La notizia di un’elevata incidenza di malattie respiratorie, tra le quali molte polmoniti, tra i bambini cinesi, per alcuni esperti è stata una sorta di preoccupante déjà vu, amplificato dalle immagini dei Pronto Soccorso pieni di piccoli pazienti e dei loro genitori che stanno facendo il giro del web. Era cominciata così anche nel 2019, con focolai di polmoniti, e quasi nessuno, inizialmente, aveva capito ciò che stava accadendo. Per questo, memori della sottovalutazione tanto delle autorità cinesi (che nel loro caso sfociava nell’omertà), quanto dell’Organizzazione Mondiale della Sanità (OMS), che aveva fatto ritardare di almeno un mese l’allarme sul Covid, favorendo la diffusione della pandemia, in molti, tra i virologi e gli epidemiologi di diversi Paesi, hanno chiesto più informazioni e chiarimenti. Ciò che vogliono evitare è, appunto, che si riproponga una situazione come quella, che facilmente potrebbe sfuggire di mano, e dare vita a una nuova pandemia. 

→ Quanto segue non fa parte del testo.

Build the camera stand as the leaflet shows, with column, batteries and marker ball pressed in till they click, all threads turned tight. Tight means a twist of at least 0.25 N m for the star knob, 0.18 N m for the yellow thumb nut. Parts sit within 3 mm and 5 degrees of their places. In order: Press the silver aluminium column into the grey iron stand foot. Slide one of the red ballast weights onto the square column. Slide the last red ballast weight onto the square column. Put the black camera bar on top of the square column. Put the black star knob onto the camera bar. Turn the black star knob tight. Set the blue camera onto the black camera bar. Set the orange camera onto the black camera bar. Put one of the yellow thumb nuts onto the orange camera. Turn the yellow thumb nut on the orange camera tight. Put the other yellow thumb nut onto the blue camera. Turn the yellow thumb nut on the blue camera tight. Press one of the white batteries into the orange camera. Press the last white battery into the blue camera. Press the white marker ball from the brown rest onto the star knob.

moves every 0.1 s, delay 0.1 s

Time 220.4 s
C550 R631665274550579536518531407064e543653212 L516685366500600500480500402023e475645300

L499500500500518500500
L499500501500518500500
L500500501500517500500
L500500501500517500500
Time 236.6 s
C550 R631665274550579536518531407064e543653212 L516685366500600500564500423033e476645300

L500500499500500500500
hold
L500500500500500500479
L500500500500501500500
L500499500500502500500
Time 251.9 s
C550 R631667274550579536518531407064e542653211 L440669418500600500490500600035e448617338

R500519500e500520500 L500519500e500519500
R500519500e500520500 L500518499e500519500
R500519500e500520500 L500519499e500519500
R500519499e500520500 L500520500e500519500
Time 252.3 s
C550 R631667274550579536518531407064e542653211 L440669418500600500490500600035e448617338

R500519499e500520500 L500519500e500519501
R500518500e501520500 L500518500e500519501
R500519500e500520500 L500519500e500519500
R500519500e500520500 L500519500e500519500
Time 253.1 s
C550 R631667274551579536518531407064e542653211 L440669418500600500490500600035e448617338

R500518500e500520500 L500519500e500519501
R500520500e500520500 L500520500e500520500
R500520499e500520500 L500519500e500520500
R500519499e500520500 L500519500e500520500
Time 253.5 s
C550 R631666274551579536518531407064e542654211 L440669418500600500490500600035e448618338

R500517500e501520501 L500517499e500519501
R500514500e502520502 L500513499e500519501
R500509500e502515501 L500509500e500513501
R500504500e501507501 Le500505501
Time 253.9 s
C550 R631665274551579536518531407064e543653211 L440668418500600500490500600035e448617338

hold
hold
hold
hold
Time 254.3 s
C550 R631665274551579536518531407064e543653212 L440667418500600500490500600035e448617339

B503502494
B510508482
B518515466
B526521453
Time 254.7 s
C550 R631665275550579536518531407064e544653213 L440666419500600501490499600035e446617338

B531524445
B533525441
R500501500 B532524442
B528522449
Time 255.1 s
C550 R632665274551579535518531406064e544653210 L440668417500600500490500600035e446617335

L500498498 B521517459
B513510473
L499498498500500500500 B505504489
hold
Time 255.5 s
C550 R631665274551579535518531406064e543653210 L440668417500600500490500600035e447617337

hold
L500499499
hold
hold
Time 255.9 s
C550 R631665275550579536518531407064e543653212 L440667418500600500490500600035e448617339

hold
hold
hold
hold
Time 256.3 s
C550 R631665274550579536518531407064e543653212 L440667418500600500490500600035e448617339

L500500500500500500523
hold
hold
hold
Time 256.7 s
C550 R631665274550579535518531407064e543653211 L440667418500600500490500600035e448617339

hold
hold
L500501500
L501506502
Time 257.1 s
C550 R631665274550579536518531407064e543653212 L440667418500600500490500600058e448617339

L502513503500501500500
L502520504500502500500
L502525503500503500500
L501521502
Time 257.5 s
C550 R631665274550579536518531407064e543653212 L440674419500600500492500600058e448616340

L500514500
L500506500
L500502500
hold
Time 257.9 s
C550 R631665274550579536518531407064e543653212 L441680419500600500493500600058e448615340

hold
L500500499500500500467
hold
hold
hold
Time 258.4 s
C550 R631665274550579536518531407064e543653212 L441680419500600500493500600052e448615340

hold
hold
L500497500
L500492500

Fortunatamente, le risposte arrivate finora, così come le interpretazioni e le ipotesi avanzate, sembrano rassicuranti: in Cina, Paese dove la politica zero Covid, che prevedeva norme severissime e isolamenti continui, è stata abbandonata solo alla fine del 2022, sta accadendo quello che si è visto in numerose altre nazioni nel primo inverno libero da restrizioni, e cioè un aumento di tutti i virus, funghi e i batteri che colpiscono l’apparato respiratorio, visibile in tutta la popolazione, ma in modo particolarmente evidente tra i bambini. Ciò accadrebbe sia perché, stando a scuola, giocando e spostandosi, i piccoli sono più esposti ai contagi, sia perché non pochi di loro non hanno mai avuto contatti diretti con i microrganismi più comuni, o ne hanno avuti pochissimi, sia perché l’antibiotico-resistenza alle molecole più utilizzate in questi casi (come l’azitromicina) è in aumento, arrivando anche all’80% dei bambini, e spesso non vi sono altre armi farmacologiche disponibili per combattere l’infezione.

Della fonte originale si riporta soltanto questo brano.